Black Thunder (1936) by Arna Bontemps likewise bears witness to a staunch desire to be free—a fact of the Negro’s past that most of the historical romancers have not cared to record. Black Thunder deals with Gabriel’s Rebellion in the Virginia of 1800. Gabriel, the strongest slave of Henrico county, is courageous as well:
I been studying about freedom a heap, me. I heard a plenty folks talk and I listened a heap.... Something keep telling me that anything what’s equal to a gray squirrel wants to be free.
Stimulated by the example of Touissant in Haiti and by the propaganda of the Amis des Noirs and exasperated by an act of cruelty, Gabriel leads eleven hundred slaves upon Richmond. A storm postpones the[Pg 198] attack, and the treachery of Pharaoh and Ben does the rest. The leaders are hanged, Gabriel’s sweetheart Juba is sold to the deep South, and Ben goes on driving the cariole for the aristocrats.
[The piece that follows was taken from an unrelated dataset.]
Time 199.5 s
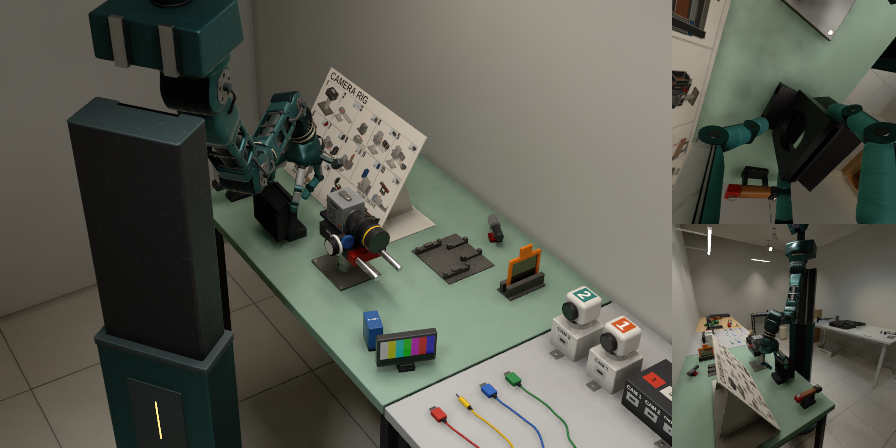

In addition to Gabriel, other Negroes are excellently characterized: Ben, the docile, gray-headed house-boy; Melody, the quadroon darling of rich planters’ sons; Juba, handsome and spirited, sole woman on the march; Mingo, whose personal freedom is not enough; and Bundy, who “kept drinking up all that rum because he couldn’t get up enough nerve to make his get-away.” Black Thunder does not have the urgent passion of God’s Angry Man; it is elegy rather than a tocsin of revolt, but it is a fine American historical novel.
Realism. In Look Homeward, Angel Thomas Wolfe’s autobiographical hero decries
The romantic halo ... the whole fantastic distortion of that period where people were said to live in mansions and slavery was a benevolent institution, conducted to a constant banjo-strumming, the strewn largesses of the colonel and the shuffle-dance of his happy dependents, where all women were pure, gentle, beautiful, all men chivalrous and brave, and the Rebel horde a company of swagger, death-mocking cavaliers. Years later, when he could no longer think of the barren spiritual wilderness ... when their cheap mythology, their legend of the charm of their manners, the aristocratic culture ... made him writhe ... so great was his fear of the legend, his fear of their antagonism, that he still pretended the most fantastic devotion to them.
Many other southerners of Wolfe’s generation, as seen in the previous chapter, have recognized the barren spiritual wilderness; others have repudiated or at least humanized the legend.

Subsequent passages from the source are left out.